Interesting. Thanks.
 

jssailem

SBO Weather and Forecasting Forum Jim & John
Oct 22, 2014
23,188
CAL 35 Cruiser #21 moored EVERETT WA
Andy, I just posted this
Legend 37.5 fuel filter system upgrades?

in answer to an engine dying fuel filter issue and perhaps it is relevant here as well.

The corrosion looks like a copper sulfate corrosion. It occurs on boats when marine salt filled moisture connects with copper in a boats metal parts.
1590969887640.png

On my boat is it shows up a little more greenish blue then the pure blue of CuSO4 Likely a result of other impurities in the process
1590970437558.png

Clean it up and be sure you have a good seal on your fuel cap. Perhaps the O ring is worn or missing.

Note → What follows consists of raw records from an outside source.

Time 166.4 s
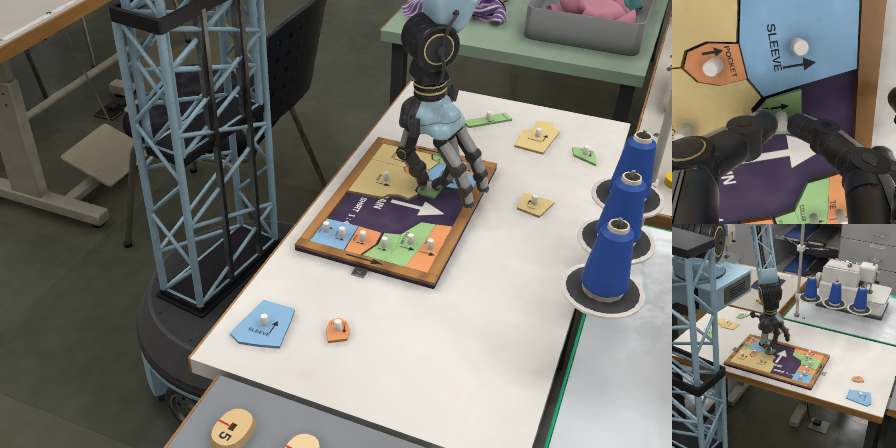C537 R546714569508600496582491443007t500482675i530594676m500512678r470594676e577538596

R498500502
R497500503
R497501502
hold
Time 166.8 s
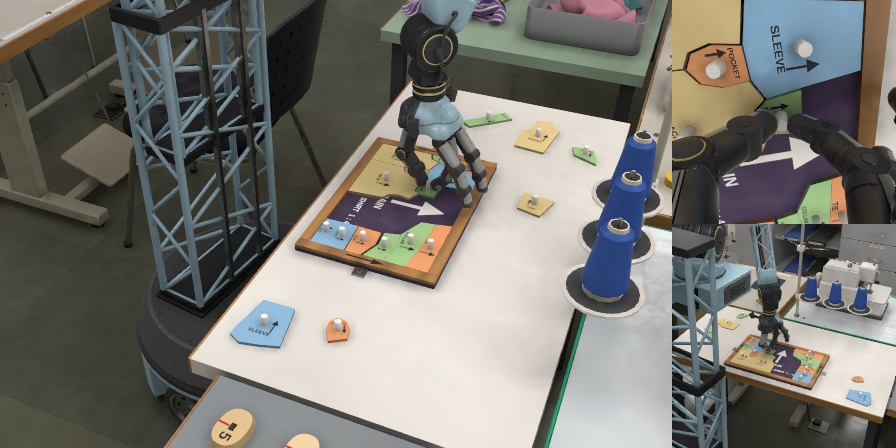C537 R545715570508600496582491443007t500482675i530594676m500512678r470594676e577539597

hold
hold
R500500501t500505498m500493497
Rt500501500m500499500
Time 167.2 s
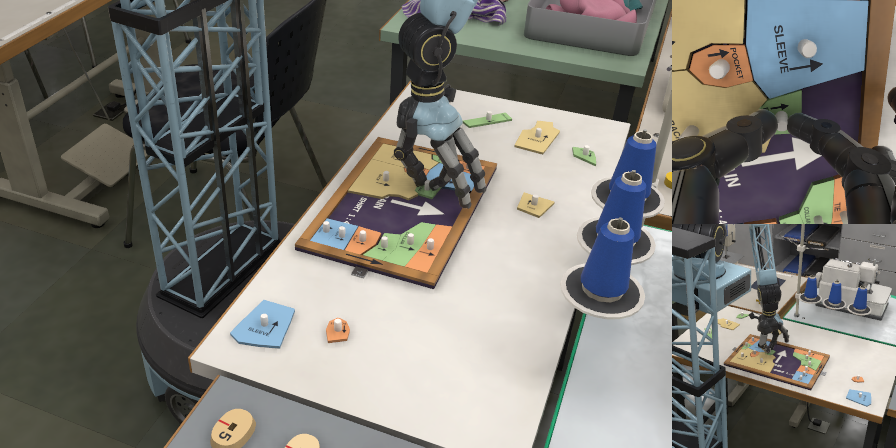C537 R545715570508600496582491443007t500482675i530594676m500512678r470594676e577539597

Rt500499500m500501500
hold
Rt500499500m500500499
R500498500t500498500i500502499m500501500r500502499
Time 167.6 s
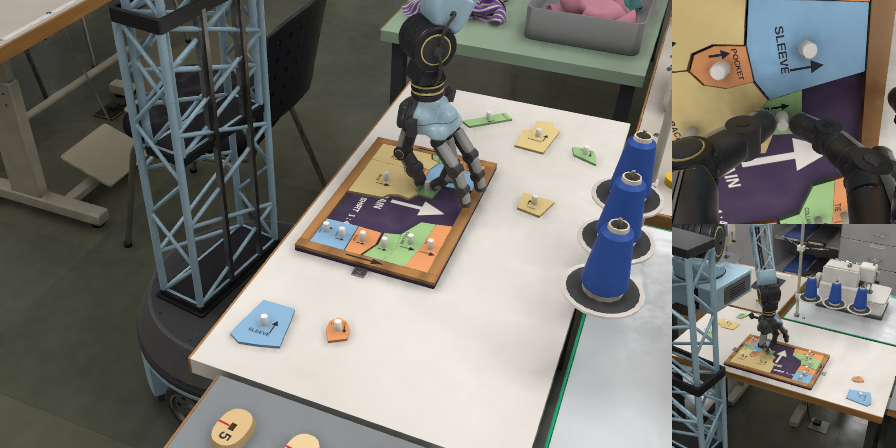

You can have someone polish your fuel (I had quotes $800 - $1200). You can rig up a filter/pump and do it yourself. (check out fuel polishing systems on the internet.) Or you can use additives (check out the Practical Sailor magazine articles regarding diesel fuel) in the fuel to kill the microbes, clean the lines and buy some extra filters to run through while you use the boat and change the fuel filter more often or when the engine complains and tries to stop. This was my strategy. I became proficient at changing the fuel filter (best time was under 15 minutes from engine cough to back running ).

I carry a couple of extra filters. I really like the simplicity of the Racor 500. Marry it with a vacuum gauge and you will know when the filter needs to be changed.

Good luck.
 

Andy_P

.
May 29, 2020
10
Shipman 28 Säbyviken
Jsailem - thanks v. much for the info. That corrosion looks very similar to ours. I found it could be removed fairly easily with a rag dipped in diesel. We inspected the tank (not bad for its age), put an additive into the fuel and and changed the fuel filters. We have an old CAV 296 filter at the moment, but Racor does seem the way to go. Another job to add to the list...
 

jssailem

SBO Weather and Forecasting Forum Jim & John
Oct 22, 2014
23,188
CAL 35 Cruiser #21 moored EVERETT WA
I have seen the CAV296. I discovered they make a spin on/off alternative. Would make it less messy.

I have been thinking about changing my on engine filter ( I call it the primary others say it is the "secondary" - tomato / tomato). The spin off might make it less messy when I have to change the filter on the engine. Also there would be less fuel to "Prime" as you can fill the filter with fuel before you spin it on..

I think I may be talkign myself into this upgrade.

The Racor is a great design. It what has sped up /cleaned up my filter changes.
 

Andy_P

.
May 29, 2020
10
Shipman 28 Säbyviken
The Drive Force looks interesting. Changing the CAV 296 was indeed messy. Made worse by the fact that the plastic drain plug snapped off - I had to loosen the whole filter assembly from the top and let the diesel run down the sides of the filter and glass bowl. The upgrade is tempting.